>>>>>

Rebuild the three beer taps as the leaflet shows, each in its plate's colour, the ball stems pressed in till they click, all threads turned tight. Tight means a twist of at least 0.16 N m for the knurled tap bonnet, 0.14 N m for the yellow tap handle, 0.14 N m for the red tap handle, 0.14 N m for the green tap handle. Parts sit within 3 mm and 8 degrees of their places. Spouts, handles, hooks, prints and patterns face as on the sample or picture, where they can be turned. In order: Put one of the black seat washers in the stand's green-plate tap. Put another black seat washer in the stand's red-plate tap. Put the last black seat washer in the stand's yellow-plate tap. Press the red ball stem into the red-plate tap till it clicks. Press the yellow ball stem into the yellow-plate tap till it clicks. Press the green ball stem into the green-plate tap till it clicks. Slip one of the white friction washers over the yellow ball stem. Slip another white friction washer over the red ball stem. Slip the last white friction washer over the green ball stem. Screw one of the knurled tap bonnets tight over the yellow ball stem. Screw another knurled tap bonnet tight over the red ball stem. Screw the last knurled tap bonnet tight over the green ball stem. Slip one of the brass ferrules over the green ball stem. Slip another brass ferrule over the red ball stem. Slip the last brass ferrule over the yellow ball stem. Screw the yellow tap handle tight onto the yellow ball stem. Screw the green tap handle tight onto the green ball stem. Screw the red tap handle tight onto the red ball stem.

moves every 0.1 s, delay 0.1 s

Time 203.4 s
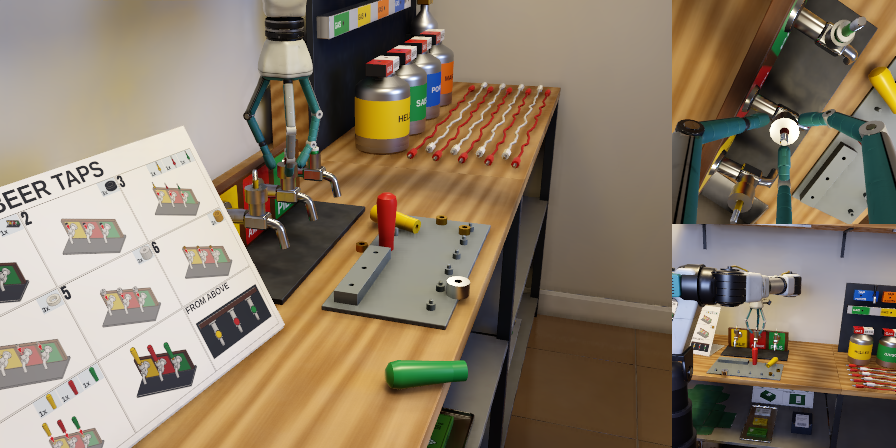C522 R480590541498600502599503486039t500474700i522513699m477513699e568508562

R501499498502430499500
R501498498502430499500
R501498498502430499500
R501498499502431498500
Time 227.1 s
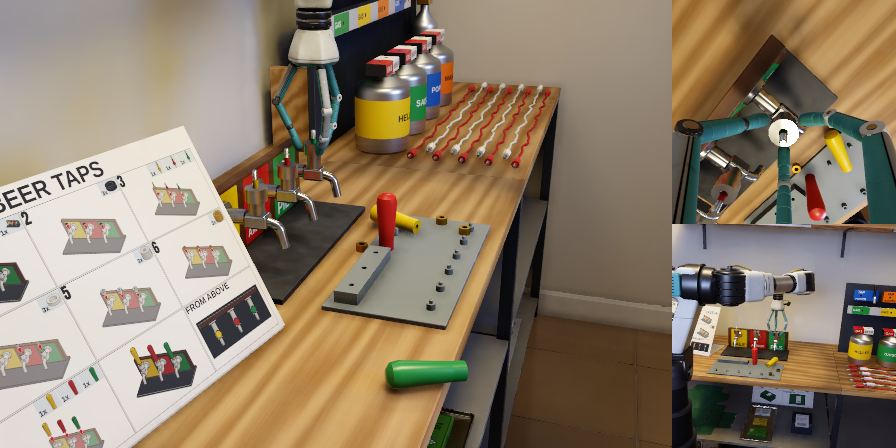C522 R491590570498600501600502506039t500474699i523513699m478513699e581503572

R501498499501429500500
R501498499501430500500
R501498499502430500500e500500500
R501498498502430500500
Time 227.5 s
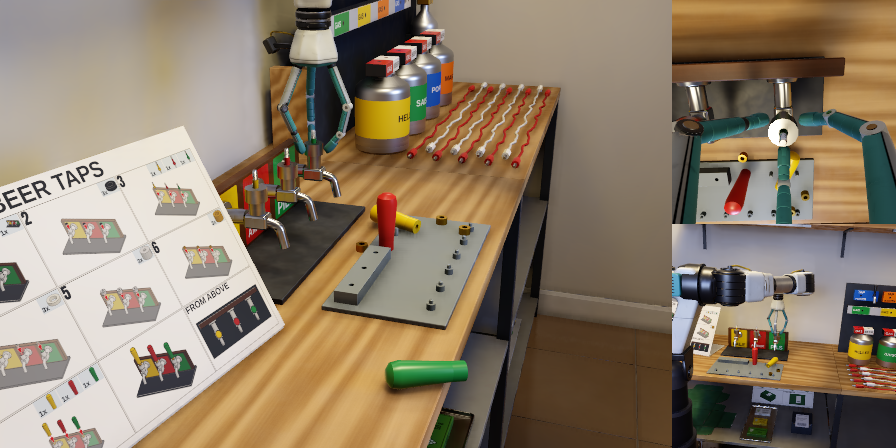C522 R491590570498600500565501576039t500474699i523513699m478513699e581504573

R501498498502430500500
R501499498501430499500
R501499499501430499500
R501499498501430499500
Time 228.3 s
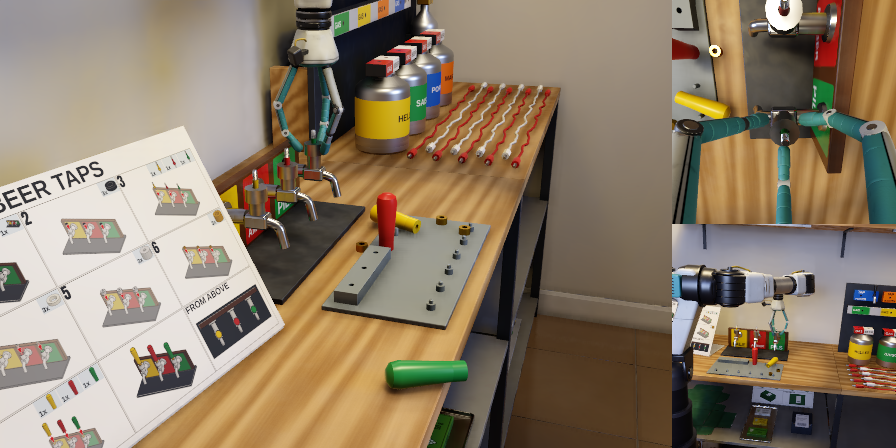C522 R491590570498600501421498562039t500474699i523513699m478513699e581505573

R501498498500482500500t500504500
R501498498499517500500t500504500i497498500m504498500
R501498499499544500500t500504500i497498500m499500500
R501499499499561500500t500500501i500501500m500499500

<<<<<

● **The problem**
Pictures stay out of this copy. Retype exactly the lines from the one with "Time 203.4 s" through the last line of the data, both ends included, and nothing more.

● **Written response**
Time 203.4 s
C522 R480590541498600502599503486039t500474700i522513699m477513699e568508562

R501499498502430499500
R501498498502430499500
R501498498502430499500
R501498499502431498500
Time 227.1 s
C522 R491590570498600501600502506039t500474699i523513699m478513699e581503572

R501498499501429500500
R501498499501430500500
R501498499502430500500e500500500
R501498498502430500500
Time 227.5 s
C522 R491590570498600500565501576039t500474699i523513699m478513699e581504573

R501498498502430500500
R501499498501430499500
R501499499501430499500
R501499498501430499500
Time 228.3 s
C522 R491590570498600501421498562039t500474699i523513699m478513699e581505573

R501498498500482500500t500504500
R501498498499517500500t500504500i497498500m504498500
R501498499499544500500t500504500i497498500m499500500
R501499499499561500500t500500501i500501500m500499500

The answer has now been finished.